It has become increasingly obvious – with, for example, many positive references to the Brazilian initiative in last month’s annual General Assembly debate on R2P – that the key to future consensus is further refinement and development of the RWP proposal. Let me conclude by giving you my own ideas on how this might be done, in relation to the two crucial elements – the use of criteria or guidelines before a military force decision is made, and a review process afterward.

Criteria. I think a useful way of approaching the criteria issue would be not just to single out, as the November 2011 Brazilian Elements note does, two or three criteria, but to return directly and deliberately to the so-far-unimplemented recommendations of my ICISS Commission and the reports which followed it, from the High Level Panel on Threats Challenges and Change, and from Secretary-General Kofi Annan himself. These recommendations are that the Security Council apply five specific prudential guidelines whenever considering any authorization of coercive military action (not just in R2P cases)  under Chapter VII of the Charter:

- First, seriousness of risk: is the harm occurring or being threatened of such a kind and scale as to justify prima facie the use of force?

- Second, primary purpose: is the use of force primarily intended to halt or avert the threat in question, whatever secondary motives might be in play for different states?

 -Third, last resort: has every non-military option been fully explored and the judgment reasonably made that nothing less than military force could halt or avert the harm in question?

 - Fourth, proportionality: are the scale, duration, and intensity of the proposed military action the minimum necessary to meet the threat?

- Fifth, balance of consequences: will those at risk ultimately be better or worse off, and the scale of suffering greater or less?  Will more good than harm be done?

I think it’s important to note at the outset that while the immediately recognisable pedigree of these criteria is to be found in Christian ‘just war’ theory going back to the early Middle Ages, these themes do resonate equally with other major world religious and intellectual traditions, including Islam, Judaism, Buddhism and Hinduism and Sikkism, and there is a whole body of literature describing this.

For all the universal values which such benchmarks clearly seem to embody, talk of adopting them as any kind of a basis for Security Council decision making tends to generate an immediate backlash, with states saying ‘rigid criteria’ would be impossible to apply given all the variability and fluidity of real world situations, and that (and this language is in the latest SG’s report) ‘templates’ are to be avoided.
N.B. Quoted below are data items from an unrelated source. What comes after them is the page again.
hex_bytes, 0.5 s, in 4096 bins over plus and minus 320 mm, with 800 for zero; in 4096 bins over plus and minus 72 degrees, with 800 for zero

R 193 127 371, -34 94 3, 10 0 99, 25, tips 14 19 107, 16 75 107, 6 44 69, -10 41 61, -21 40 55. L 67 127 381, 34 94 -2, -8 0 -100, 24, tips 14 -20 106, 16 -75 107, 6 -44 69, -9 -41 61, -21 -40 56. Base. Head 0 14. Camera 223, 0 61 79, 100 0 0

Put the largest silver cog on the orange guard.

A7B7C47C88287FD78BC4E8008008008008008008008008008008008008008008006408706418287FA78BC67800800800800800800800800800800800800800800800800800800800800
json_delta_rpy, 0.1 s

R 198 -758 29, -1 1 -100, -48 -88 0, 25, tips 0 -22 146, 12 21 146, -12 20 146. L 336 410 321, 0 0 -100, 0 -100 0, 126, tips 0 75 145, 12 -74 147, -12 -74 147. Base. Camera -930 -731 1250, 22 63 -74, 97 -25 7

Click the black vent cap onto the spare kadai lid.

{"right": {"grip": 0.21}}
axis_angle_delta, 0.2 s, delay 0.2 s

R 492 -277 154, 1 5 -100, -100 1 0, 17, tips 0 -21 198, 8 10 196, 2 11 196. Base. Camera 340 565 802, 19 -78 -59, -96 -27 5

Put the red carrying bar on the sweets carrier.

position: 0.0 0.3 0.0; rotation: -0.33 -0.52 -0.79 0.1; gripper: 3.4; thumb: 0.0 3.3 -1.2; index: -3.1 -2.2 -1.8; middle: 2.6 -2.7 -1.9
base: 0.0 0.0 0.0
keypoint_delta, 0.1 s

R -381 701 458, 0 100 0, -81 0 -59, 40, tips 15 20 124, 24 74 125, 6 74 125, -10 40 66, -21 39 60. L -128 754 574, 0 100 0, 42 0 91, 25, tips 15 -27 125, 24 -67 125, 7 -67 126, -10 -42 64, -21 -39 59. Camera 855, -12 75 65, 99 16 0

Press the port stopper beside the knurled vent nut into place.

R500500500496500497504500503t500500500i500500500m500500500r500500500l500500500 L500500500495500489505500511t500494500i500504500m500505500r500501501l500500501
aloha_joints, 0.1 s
But these objections in my view greatly overstate the case, and sometimes simply conceal a preference for behaving in a completely ad hoc fashion, in accordance with perceptions of immediate national interest involved rather than the real objective needs of the situation on the ground.

I would envisage the criteria I have listed being described simply as ‘guidelines’ to which ‘the Security Council should have regard’ in making decisions under Chapter VII authorising the coercive use of military force.  If the Security Council were able to reach an informal understanding among its members to so act case by case, this would be almost as useful as embodying such guidelines in a formal Security Council or General Assembly resolution, and would avoid what could possibly be a painful and protracted debate about abstractions.

What would actually be achieved by the Security Council ‘having regard’ to these guidelines? Clearly they could not guarantee consensus in any particular case, but by requiring systematic attention to all the relevant issues – which simply does not happen at the moment – they would hopefully make the achievement of consensus much more likely. Would anyone really want to argue that any one of these guidelines are irrelevant or wrong-headed, and should be ignored or overridden – that military force should be used although it wasn't demonstrably necessary to halt or avert the harm in question, that disproportionate force should be used, or that military force should be used though it would do more harm than good?

It is not a matter of satisfying a court of law about  any of these guidelines – last resort, proportionality, the balance of consequences and so on. The courts in question are of rationality, public opinion, and peer group understanding – and if a strong, credible and articulate case cannot be publicly made and defended under all five of the headings I have mentioned, then scepticism and cynicism about the proposed use of force in any particular case is likely to be justified.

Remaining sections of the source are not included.